18 Luglio 2005
Prezzi: e ora le pesche sono in vendita a 0,30 euro al chilo. Così si disorienta il consumatore e si penalizza il produttore
Sul fronte dei prezzi c'è sempre più disorientamento per i consumatori e danno per i produttori agricoli. Un giorno si praticano, al dettaglio, listini da capogiro, un altro, praticamente, si svende il prodotto.

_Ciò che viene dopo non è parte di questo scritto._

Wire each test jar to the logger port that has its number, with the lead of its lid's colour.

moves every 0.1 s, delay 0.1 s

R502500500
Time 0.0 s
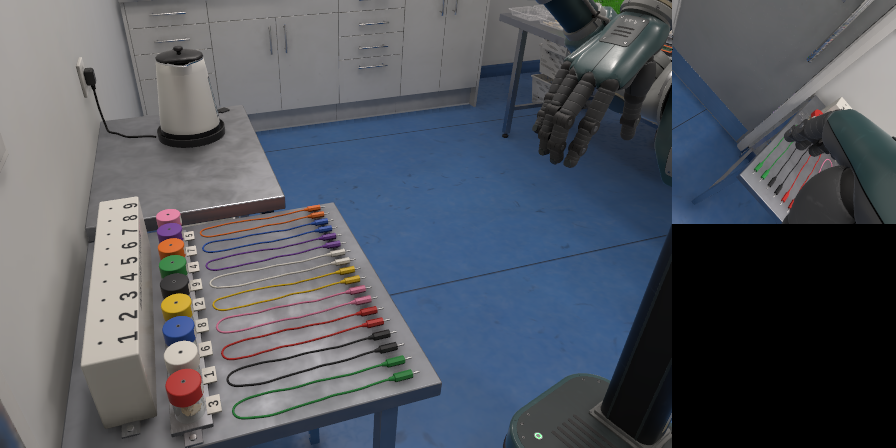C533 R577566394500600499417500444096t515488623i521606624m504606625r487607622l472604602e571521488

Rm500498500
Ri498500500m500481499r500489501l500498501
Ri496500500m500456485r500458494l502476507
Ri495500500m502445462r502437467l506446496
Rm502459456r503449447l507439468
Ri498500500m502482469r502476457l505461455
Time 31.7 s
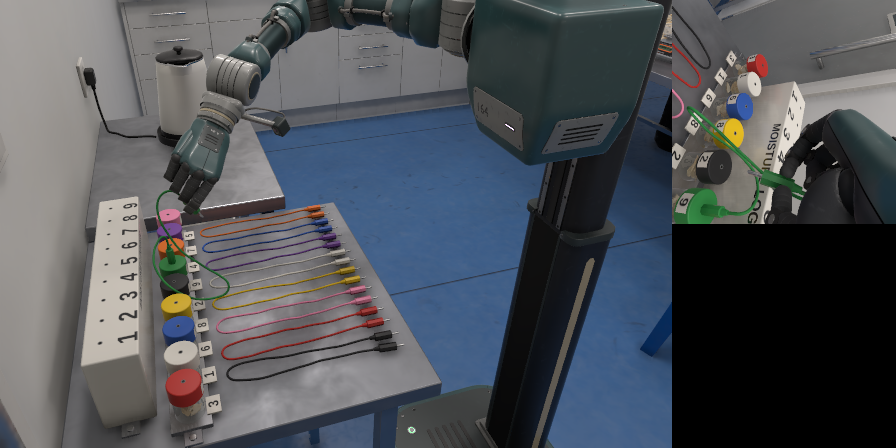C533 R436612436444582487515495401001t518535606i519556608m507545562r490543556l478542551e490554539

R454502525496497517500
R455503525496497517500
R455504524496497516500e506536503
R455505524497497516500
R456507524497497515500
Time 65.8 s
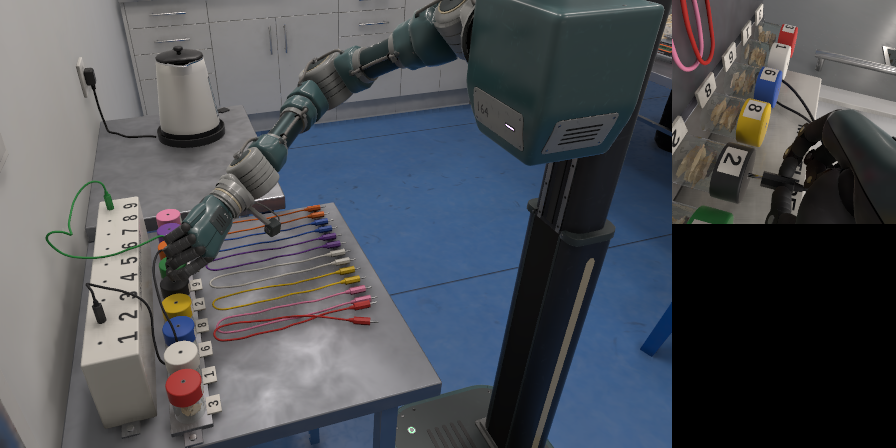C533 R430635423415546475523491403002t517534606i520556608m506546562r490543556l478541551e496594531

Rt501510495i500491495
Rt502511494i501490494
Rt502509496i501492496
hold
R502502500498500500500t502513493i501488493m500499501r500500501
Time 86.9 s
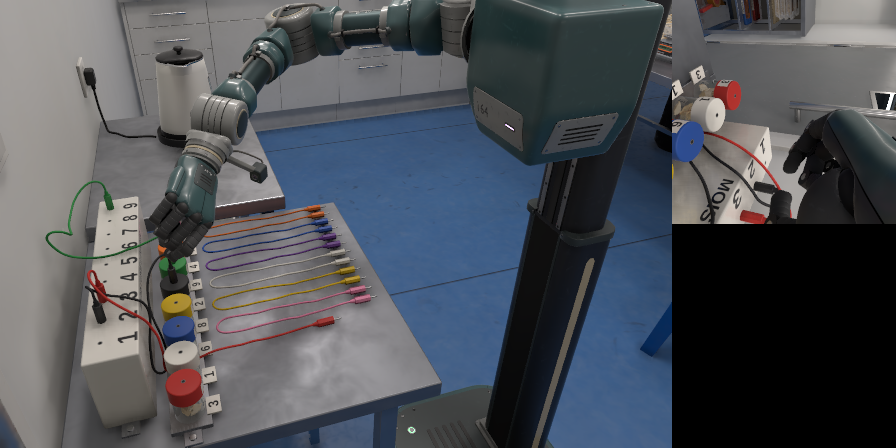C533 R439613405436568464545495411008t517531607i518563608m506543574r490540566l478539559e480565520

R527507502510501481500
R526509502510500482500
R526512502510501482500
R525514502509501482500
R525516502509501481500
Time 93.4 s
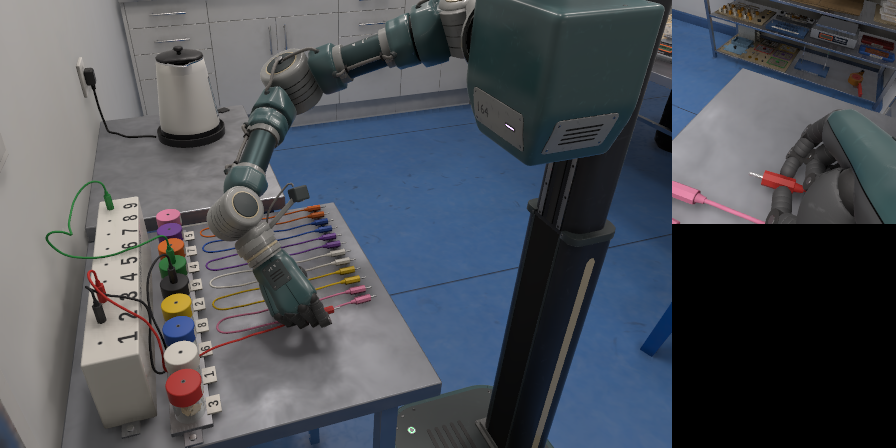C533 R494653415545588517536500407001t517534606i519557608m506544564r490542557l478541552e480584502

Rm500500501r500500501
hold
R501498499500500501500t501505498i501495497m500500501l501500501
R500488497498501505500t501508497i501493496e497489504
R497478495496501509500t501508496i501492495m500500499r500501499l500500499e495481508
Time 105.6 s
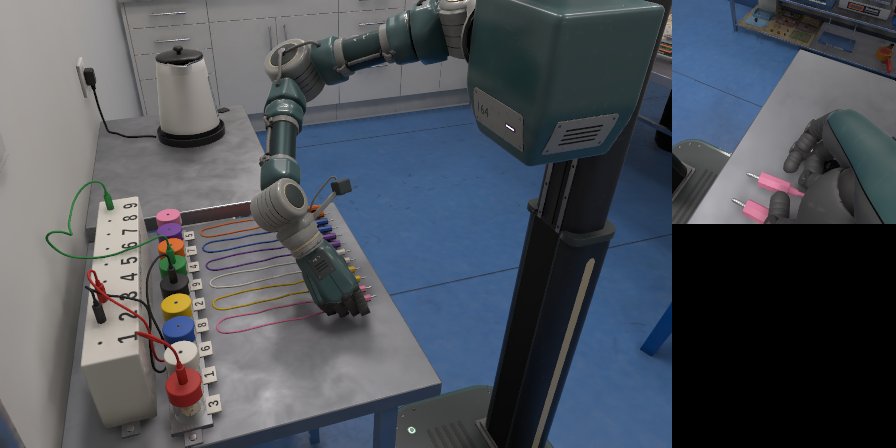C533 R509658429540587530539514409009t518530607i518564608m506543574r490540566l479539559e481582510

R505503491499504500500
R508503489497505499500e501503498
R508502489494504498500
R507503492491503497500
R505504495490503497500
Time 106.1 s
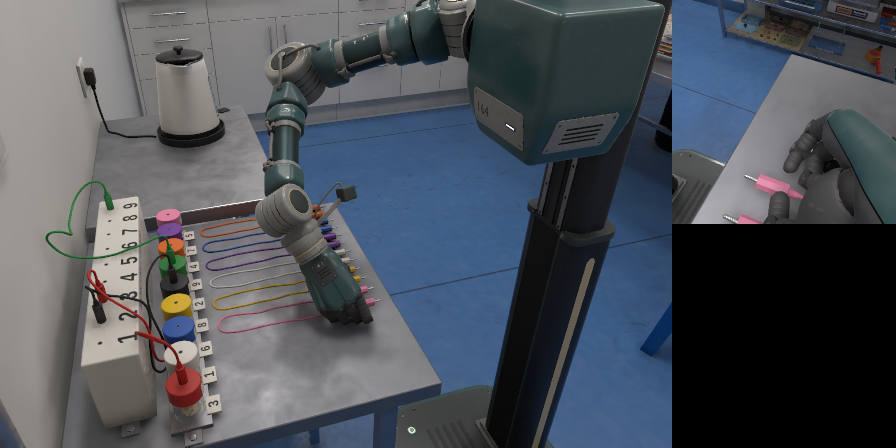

E' il caso di un' iniziativa promozionale di una importante catena della grande distribuzione organizzata che pone questa settimana in vendita pesche gialle nei calibri centrali, all'incredibile prezzo di 0,30 euro al chilo.
A segnalarlo, con una certa sorpresa, è la Cia-Confederazione italiana dell'Emilia-Romagna per la quale un'iniziativa del genere risponde certamente agli appelli del mondo agricolo tesi a favorire un incremento dei consumi di frutta e verdura, così pericolosamente stagnanti, sottolineando, però, che c'è l'impressione che a questo pregevole obiettivo si contrapponga un tale disorientamento nel consumatore, tale da inficiare un approccio corretto e duraturo con il bancone dell'ortofrutta.
"Il giusto prezzo finale legato al valore qualitativo e nutrizionale, la trasparenza nella costruzione del prezzo, che veda una soddisfazione di tutti gli attori della filiera, il valore sociale della sperimentazione nei momenti di forte crisi, di filiere a prezzo contrattato con il supporto promozionale pubblico, sono -ha affermato il presidente della Cia dell'Emilia-Romagna Nazario Battelli- gli aspetti strategici per difendere e valorizzare l'ortofrutta italiana ed il suo sistema produttivo in questo momento così complesso, alla mercè della globalizzazione, della recessione economica e della scarsa competitività del Paese".
"Se questi aspetti vengono posti in secondo ordine -ha aggiunto Battelli- si può correre il rischio di comunicare la possibilità di acquisto di un prodotto di qualità alla metà del suo mero costo di produzione, allontanando il consumatore dai concetti di origine e stagionalità così importanti per una sana educazione alimentare e per una corretta promozione al consumo. Nello stesso tempo si continua a penalizzare il produttore che vede ridurre sempre di più il proprio reddito".